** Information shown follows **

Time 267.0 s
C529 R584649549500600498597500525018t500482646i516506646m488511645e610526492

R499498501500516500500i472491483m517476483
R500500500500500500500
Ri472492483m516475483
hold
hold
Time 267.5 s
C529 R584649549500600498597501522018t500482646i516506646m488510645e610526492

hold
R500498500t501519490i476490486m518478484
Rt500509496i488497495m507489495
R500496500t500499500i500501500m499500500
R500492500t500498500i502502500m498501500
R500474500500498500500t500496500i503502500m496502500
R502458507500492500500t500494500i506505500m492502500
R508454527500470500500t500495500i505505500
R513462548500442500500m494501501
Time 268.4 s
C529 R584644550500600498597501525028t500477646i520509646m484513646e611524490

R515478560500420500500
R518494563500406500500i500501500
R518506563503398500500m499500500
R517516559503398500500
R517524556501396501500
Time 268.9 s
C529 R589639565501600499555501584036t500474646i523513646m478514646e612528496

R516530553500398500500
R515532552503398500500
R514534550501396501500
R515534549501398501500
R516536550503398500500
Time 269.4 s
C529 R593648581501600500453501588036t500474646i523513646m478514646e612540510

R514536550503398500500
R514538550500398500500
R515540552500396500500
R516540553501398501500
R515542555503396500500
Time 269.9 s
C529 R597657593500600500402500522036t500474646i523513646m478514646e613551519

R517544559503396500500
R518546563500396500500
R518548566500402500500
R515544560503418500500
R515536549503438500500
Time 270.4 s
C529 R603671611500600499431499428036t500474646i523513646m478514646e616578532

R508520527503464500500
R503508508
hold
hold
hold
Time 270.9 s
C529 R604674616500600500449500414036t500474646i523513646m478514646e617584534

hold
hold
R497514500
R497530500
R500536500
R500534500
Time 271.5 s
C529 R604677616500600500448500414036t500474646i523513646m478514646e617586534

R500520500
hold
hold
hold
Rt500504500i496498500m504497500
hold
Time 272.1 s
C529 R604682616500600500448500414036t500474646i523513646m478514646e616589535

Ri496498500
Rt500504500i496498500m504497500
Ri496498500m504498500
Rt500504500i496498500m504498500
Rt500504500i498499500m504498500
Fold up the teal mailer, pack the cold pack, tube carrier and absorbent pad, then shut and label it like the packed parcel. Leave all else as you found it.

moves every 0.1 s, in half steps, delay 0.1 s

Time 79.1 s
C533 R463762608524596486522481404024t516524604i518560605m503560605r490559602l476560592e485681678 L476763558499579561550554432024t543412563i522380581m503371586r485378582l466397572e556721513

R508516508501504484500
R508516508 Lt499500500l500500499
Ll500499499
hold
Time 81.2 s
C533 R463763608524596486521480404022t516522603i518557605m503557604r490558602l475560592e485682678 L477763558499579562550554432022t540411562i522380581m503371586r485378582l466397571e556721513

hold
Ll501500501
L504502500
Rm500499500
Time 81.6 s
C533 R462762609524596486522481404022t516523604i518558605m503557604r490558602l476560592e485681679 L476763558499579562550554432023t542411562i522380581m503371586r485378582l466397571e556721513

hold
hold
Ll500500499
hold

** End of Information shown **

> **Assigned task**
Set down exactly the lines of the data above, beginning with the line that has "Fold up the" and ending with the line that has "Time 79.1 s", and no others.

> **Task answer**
Fold up the teal mailer, pack the cold pack, tube carrier and absorbent pad, then shut and label it like the packed parcel. Leave all else as you found it.

moves every 0.1 s, in half steps, delay 0.1 s

Time 79.1 s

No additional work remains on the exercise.